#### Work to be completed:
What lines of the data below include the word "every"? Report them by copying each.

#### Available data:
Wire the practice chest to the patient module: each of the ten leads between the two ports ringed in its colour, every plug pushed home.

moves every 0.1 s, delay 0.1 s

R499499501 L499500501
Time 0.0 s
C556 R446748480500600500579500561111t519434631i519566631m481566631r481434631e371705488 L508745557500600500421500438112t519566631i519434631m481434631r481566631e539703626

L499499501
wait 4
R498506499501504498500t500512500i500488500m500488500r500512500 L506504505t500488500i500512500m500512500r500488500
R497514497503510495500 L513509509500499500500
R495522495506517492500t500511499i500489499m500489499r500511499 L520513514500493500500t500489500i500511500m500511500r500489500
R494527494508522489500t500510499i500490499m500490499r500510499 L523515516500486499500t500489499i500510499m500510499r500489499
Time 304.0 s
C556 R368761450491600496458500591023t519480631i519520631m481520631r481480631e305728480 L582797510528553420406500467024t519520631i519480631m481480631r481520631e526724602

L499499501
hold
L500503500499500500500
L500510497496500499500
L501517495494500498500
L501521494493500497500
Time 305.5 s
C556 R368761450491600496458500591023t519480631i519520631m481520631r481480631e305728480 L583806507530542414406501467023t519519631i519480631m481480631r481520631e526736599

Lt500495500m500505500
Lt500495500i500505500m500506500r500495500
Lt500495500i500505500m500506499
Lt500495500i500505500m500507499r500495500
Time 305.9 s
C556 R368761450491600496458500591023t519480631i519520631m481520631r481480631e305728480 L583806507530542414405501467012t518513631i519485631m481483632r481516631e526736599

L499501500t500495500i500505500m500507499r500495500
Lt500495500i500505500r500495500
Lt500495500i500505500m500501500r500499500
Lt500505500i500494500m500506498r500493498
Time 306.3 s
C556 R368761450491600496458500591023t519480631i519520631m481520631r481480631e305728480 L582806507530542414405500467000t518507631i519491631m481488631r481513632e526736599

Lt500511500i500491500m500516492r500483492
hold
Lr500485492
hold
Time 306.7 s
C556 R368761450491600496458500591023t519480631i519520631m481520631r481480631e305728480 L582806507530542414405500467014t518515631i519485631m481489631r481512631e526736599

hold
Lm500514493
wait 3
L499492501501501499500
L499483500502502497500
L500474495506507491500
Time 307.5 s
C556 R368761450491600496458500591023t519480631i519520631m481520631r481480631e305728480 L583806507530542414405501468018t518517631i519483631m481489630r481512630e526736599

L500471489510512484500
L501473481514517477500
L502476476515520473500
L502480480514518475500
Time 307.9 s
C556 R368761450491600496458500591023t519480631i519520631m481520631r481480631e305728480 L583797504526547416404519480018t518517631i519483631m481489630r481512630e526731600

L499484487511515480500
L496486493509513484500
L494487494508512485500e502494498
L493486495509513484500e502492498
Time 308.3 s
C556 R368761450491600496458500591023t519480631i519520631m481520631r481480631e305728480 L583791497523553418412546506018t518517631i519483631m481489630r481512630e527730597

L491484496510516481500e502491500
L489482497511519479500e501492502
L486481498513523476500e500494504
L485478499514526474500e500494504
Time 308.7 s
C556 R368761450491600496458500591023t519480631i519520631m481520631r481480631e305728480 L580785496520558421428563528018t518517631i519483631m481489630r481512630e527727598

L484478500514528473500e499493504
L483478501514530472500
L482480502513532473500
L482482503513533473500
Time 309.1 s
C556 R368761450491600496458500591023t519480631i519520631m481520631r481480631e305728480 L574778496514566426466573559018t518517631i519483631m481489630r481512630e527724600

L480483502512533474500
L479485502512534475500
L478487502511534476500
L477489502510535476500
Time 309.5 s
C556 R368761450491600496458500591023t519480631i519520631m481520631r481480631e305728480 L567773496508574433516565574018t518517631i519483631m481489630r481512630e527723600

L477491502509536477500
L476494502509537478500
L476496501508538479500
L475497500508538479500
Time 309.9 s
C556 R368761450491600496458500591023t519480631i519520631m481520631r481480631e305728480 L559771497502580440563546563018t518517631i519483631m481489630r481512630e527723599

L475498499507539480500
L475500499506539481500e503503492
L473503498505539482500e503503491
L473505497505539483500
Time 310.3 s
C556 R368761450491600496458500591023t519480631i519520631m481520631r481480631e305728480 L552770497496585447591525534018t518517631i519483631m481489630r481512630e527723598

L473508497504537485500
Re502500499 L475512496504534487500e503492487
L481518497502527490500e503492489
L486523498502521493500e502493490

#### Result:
Wire the practice chest to the patient module: each of the ten leads between the two ports ringed in its colour, every plug pushed home.
moves every 0.1 s, delay 0.1 s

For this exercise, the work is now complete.